Tetris

Tetris is an Asynchronous Byzantine Fault Tolerance consensus algorithm designed for next generation high-throughput permission and permissionless blockchain. The core concept of Tetris is derived from Reasoning About Knowledge, which we believe to be the most appropriate tools for revealing and analyzing the fundamental complexity of distributed systems. By analyzing the states of knowledge that each participant attained in an unreliable system, we can capture some of the basis underlying structure of the system, then help us designing effective & efficient protocols. Plus the adoption of Full Information Protocol (FIP) with the optimized message traffic model, Tetris has finally got high performance, with proved safety. Tetris achieve consensus finality in seconds, means transactions can be confirmed greatly faster than other scheme like Pow/Dpos. Tetris also achieve fairness, which is critically important in some areas such as stock market etc.

💡 Research Summary

The paper introduces “Tetris,” an asynchronous Byzantine Fault Tolerant (BFT) consensus protocol designed for high‑throughput permissioned and permissionless blockchains.

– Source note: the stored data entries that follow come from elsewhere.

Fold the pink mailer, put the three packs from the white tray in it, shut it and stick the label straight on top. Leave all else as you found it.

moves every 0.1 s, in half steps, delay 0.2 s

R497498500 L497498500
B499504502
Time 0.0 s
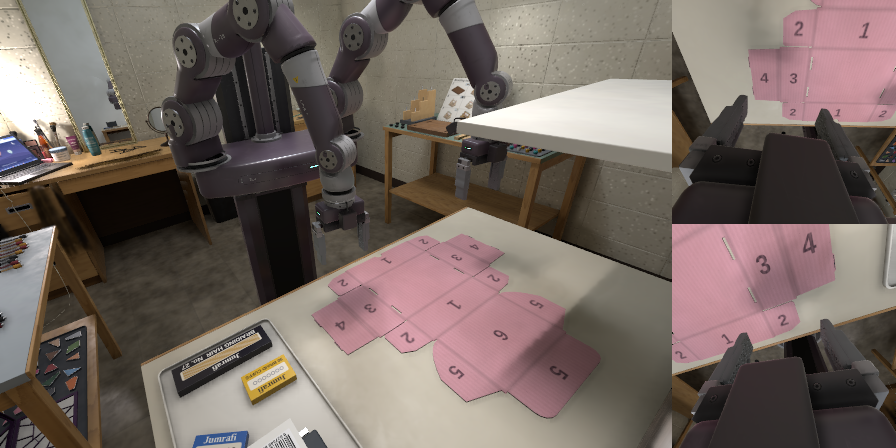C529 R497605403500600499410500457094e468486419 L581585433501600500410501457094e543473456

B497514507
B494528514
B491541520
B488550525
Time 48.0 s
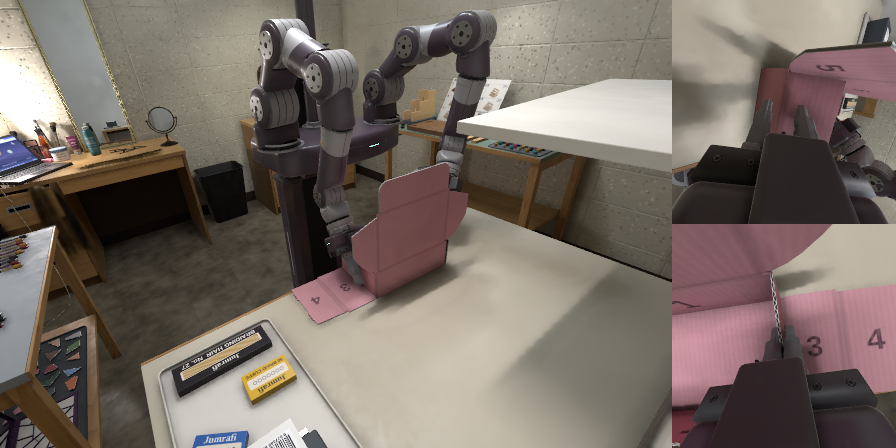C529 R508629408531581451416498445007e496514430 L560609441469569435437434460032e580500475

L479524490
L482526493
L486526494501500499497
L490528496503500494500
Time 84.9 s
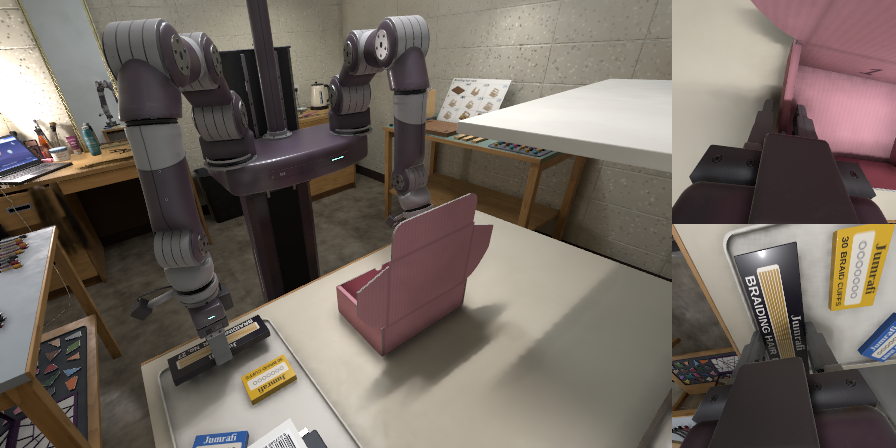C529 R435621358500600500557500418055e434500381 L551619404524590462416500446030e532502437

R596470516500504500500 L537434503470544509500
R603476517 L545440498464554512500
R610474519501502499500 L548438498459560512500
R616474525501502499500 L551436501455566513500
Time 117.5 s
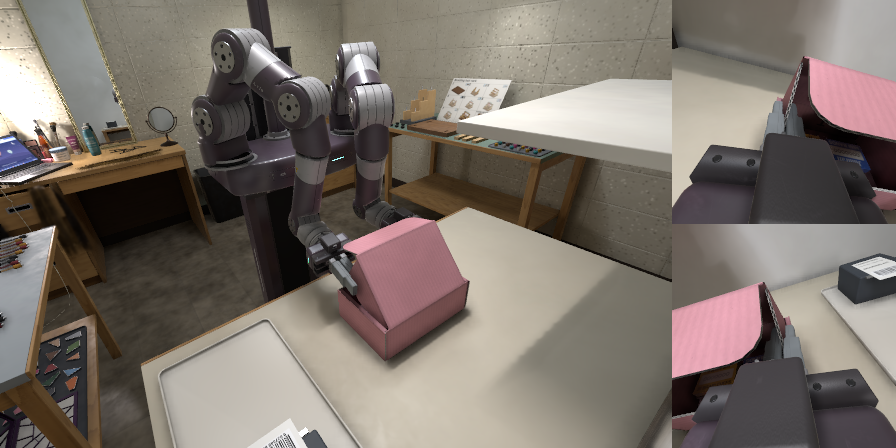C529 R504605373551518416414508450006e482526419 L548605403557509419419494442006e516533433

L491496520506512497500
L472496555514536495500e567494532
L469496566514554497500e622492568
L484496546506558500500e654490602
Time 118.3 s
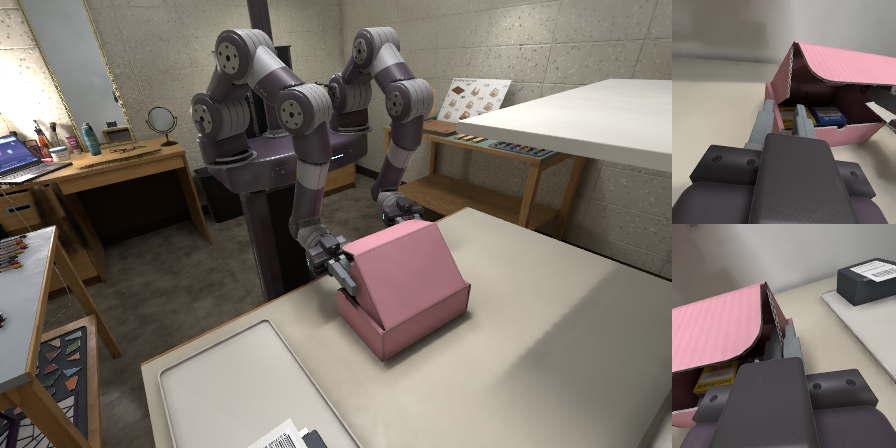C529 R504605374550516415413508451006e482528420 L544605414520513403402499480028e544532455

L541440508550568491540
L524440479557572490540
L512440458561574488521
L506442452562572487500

Its novelty lies in grounding the design on formal reasoning about knowledge: each node’s local history is treated as its knowledge, and the protocol seeks to elevate this to various levels of group knowledge (distributed, common, and weaker variants) to achieve agreement. To make the knowledge‑centric approach practical, the authors adopt a Full‑Information Protocol (FIP) but mitigate the traditionally prohibitive bandwidth cost by compressing state information with hash chains and employing a push/pull traffic model. The system model assumes an asynchronous network with authenticated channels, eventual message delivery, and at most one‑third Byzantine nodes. The paper formally defines local states, actions, events, the “happens‑before” relation, and consistent cuts, then introduces epistemic operators (K_i, E_G, etc.) to describe knowledge propagation. The consensus algorithm targets binary Byzantine agreement, satisfying validity, agreement, and termination. A decision function consumes a node’s consistent local history and decides once a predefined epistemic condition (e.g., k‑level common knowledge) is met. For permissionless settings, node selection and rotation are delegated to an upper‑level “plug‑in” protocol, allowing the BFT core to remain unchanged. The authors claim seconds‑level finality and fairness in transaction ordering, positioning Tetris as faster than PoW or PoS‑based schemes. However, the manuscript lacks concrete protocol pseudocode, detailed message formats, and quantitative performance evaluation. The bandwidth reduction claim is not rigorously proved, and the impact of network adversaries that manipulate topology or delay messages is not thoroughly analyzed. In summary, while the knowledge‑based theoretical framework is compelling, the paper falls short on practical implementation details and empirical validation needed to assess Tetris’s real‑world viability.